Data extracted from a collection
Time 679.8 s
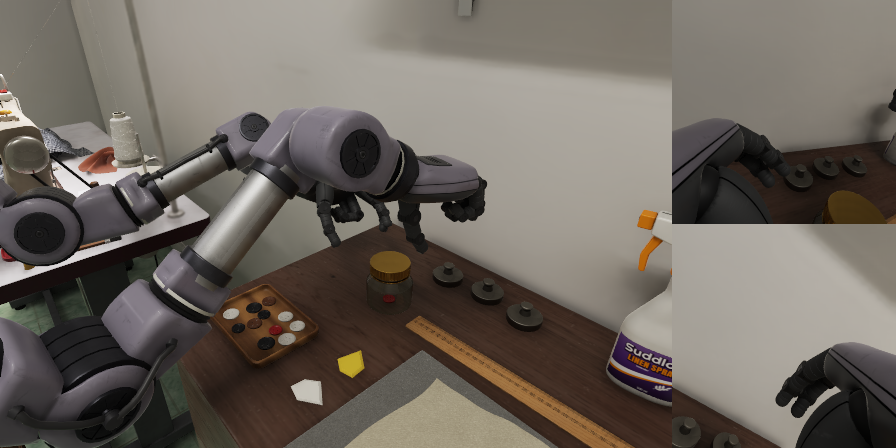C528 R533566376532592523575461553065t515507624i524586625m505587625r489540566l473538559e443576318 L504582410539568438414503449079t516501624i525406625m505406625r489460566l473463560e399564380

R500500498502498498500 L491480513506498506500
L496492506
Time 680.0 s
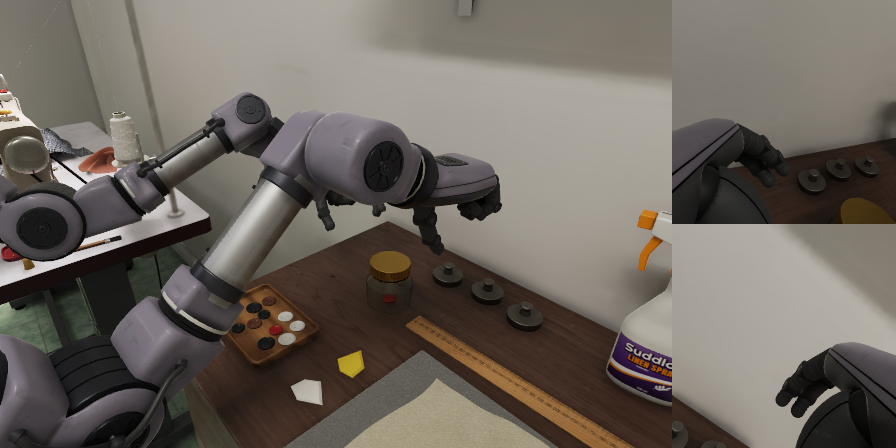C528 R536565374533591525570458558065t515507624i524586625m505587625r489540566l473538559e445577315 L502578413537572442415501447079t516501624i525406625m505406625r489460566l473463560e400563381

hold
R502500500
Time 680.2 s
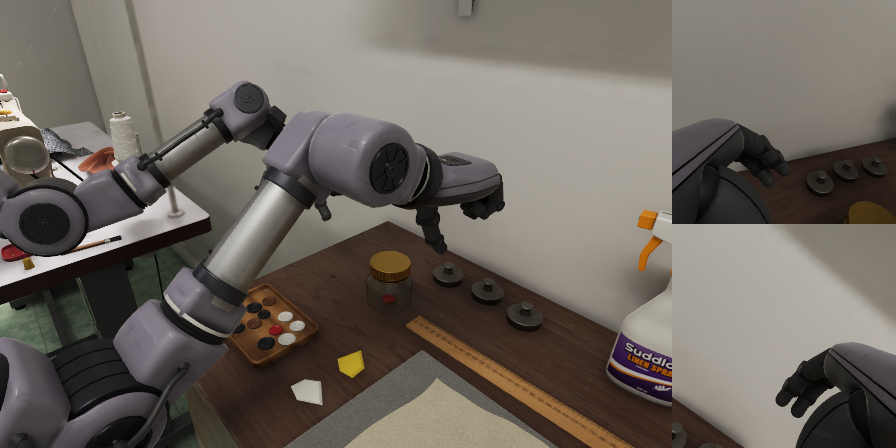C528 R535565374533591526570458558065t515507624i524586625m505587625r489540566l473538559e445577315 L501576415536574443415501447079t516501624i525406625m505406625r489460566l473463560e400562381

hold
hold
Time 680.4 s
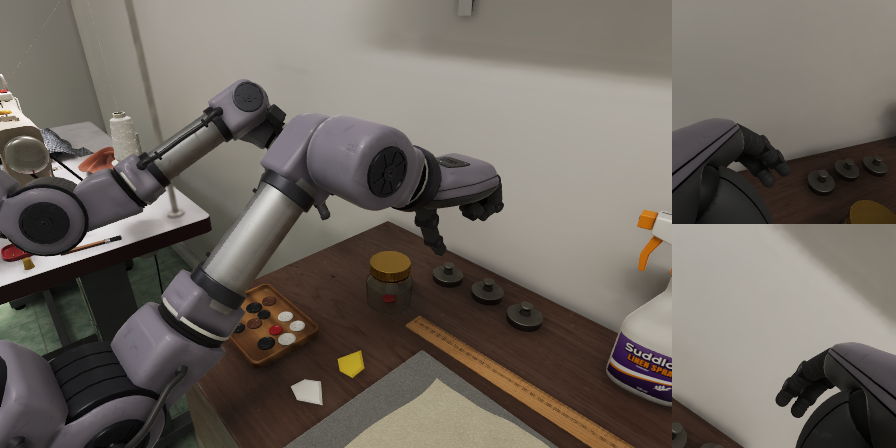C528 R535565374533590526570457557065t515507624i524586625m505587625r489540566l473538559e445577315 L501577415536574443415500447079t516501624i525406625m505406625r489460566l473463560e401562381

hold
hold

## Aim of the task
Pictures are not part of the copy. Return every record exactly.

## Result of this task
Time 679.8 s
C528 R533566376532592523575461553065t515507624i524586625m505587625r489540566l473538559e443576318 L504582410539568438414503449079t516501624i525406625m505406625r489460566l473463560e399564380

R500500498502498498500 L491480513506498506500
L496492506
Time 680.0 s
C528 R536565374533591525570458558065t515507624i524586625m505587625r489540566l473538559e445577315 L502578413537572442415501447079t516501624i525406625m505406625r489460566l473463560e400563381

hold
R502500500
Time 680.2 s
C528 R535565374533591526570458558065t515507624i524586625m505587625r489540566l473538559e445577315 L501576415536574443415501447079t516501624i525406625m505406625r489460566l473463560e400562381

hold
hold
Time 680.4 s
C528 R535565374533590526570457557065t515507624i524586625m505587625r489540566l473538559e445577315 L501577415536574443415500447079t516501624i525406625m505406625r489460566l473463560e401562381

hold
hold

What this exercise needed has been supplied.